NO — Article II Doesn’t Say That
At the conservative student conference, Turning Point USA’s Teen Student Action Summit, on 23 July 2019, Trump said, “Then I have an Article 2, where I have the right to do whatever I want as president.”
No — Article II doesn’t say that. The passage of the Constitution referenced, is one of three articles establishing co-equal branches of government. Article II details how the president is elected, and lays out in broad strokes, four powers of the president and responsibilities of the office. It also details the procedure for removing a POTUS from office.
It does not, in word nor interpretation, empower the president to do “whatever [he] wants.” In fact, it specifically restricts the president to the law, “he shall take care that the laws be faithfully executed.” The oath itself limits the president to the Constitution and our laws with this statement actually included in the oath: “I will… preserve, protect and defend the Constitution of the United States.”
He is not empowered to act alone for even those four powers. Article II requires the president to get the advice and consent of the Senate to use those powers, including to make treaties, appoint judges, ambassadors, and other public officials. The primary responsibility of the office is enforcing the laws. The president is explicitly intailed to:
• sign or veto legislation,
• act as comander-in-chief of the armed forces
• request written opinions of the president’s Cabinet
• convene or adjourn Congress
• grant reprieves and pardons
• receive ambassadors
Nothing… not one word nor codicil nor stricture in any way gives absolute power to the president. Article two inextricably ties the presidential powers of the Executive Branch to the co-equal powers of the Congress and the Judicial Branches of government.
Below is the full copy of Article II from the website (https://www.law.cornell.edu/constitution/articleii) of Cornell Law School, Legal Information Institute (LII) — Open access to law since 1992. The text includes links to the 12th and 25 Amendments.
Article II: Section 1.
The executive power shall be vested in a President of the United States of America. He shall hold his office during the term of four years, and, together with the Vice President, chosen for the same term, be elected, as follows:
Each state shall appoint, in such manner as the Legislature thereof may direct, a number of electors, equal to the whole number of Senators and Representatives to which the State may be entitled in the Congress: but no Senator or Representative, or person holding an office of trust or profit under the United States, shall be appointed an elector.
The Congress may determine the time of choosing the electors, and the day on which they shall give their votes; which day shall be the same throughout the United States.
No person except a natural born citizen, or a citizen of the United States, at the time of the adoption of this Constitution, shall be eligible to the office of President; neither shall any person be eligible to that office who shall not have attained to the age of thirty five years, and been fourteen Years a resident within the United States.
The President shall, at stated times, receive for his services, a compensation, which shall neither be increased nor diminished during the period for which he shall have been elected, and he shall not receive within that period any other emolument from the United States, or any of them.

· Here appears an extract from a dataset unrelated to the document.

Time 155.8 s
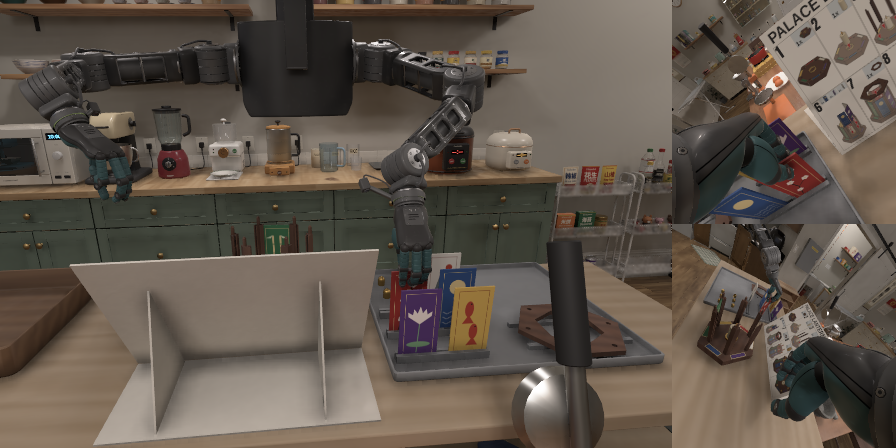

Before he enter on the execution of his office, he shall take the following oath or affirmation: — “I do solemnly swear (or affirm) that I will faithfully execute the office of President of the United States, and will to the best of my ability, preserve, protect and defend the Constitution of the United States.”
Section 2.
The President shall be commander in chief of the Army and Navy of the United States, and of the militia of the several states, when called into the actual service of the United States; he may require the opinion, in writing, of the principal officer in each of the executive departments, upon any subject relating to the duties of their respective offices, and he shall have power to grant reprieves and pardons for offenses against the United States, except in cases of impeachment.
He shall have power, by and with the advice and consent of the Senate, to make treaties, provided two thirds of the Senators present concur; and he shall nominate, and by and with the advice and consent of the Senate, shall appoint ambassadors, other public ministers and consuls, judges of the Supreme Court, and all other officers of the United States, whose appointments are not herein otherwise provided for, and which shall be established by law: but the Congress may by law vest the appointment of such inferior officers, as they think proper, in the President alone, in the courts of law, or in the heads of departments.
The President shall have power to fill up all vacancies that may happen during the recess of the Senate, by granting commissions which shall expire at the end of their next session.
Section 3.
He shall from time to time give to the Congress information of the state of the union, and recommend to their consideration such measures as he shall judge necessary and expedient; he may, on extraordinary occasions, convene both Houses, or either of them, and in case of disagreement between them, with respect to the time of adjournment, he may adjourn them to such time as he shall think proper; he shall receive ambassadors and other public ministers; he shall take care that the laws be faithfully executed, and shall commission all the officers of the United States.
Section 4.
The President, Vice President and all civil officers of the United States, shall be removed from office on impeachment for, and conviction of, treason, bribery, or other high crimes and misdemeanors.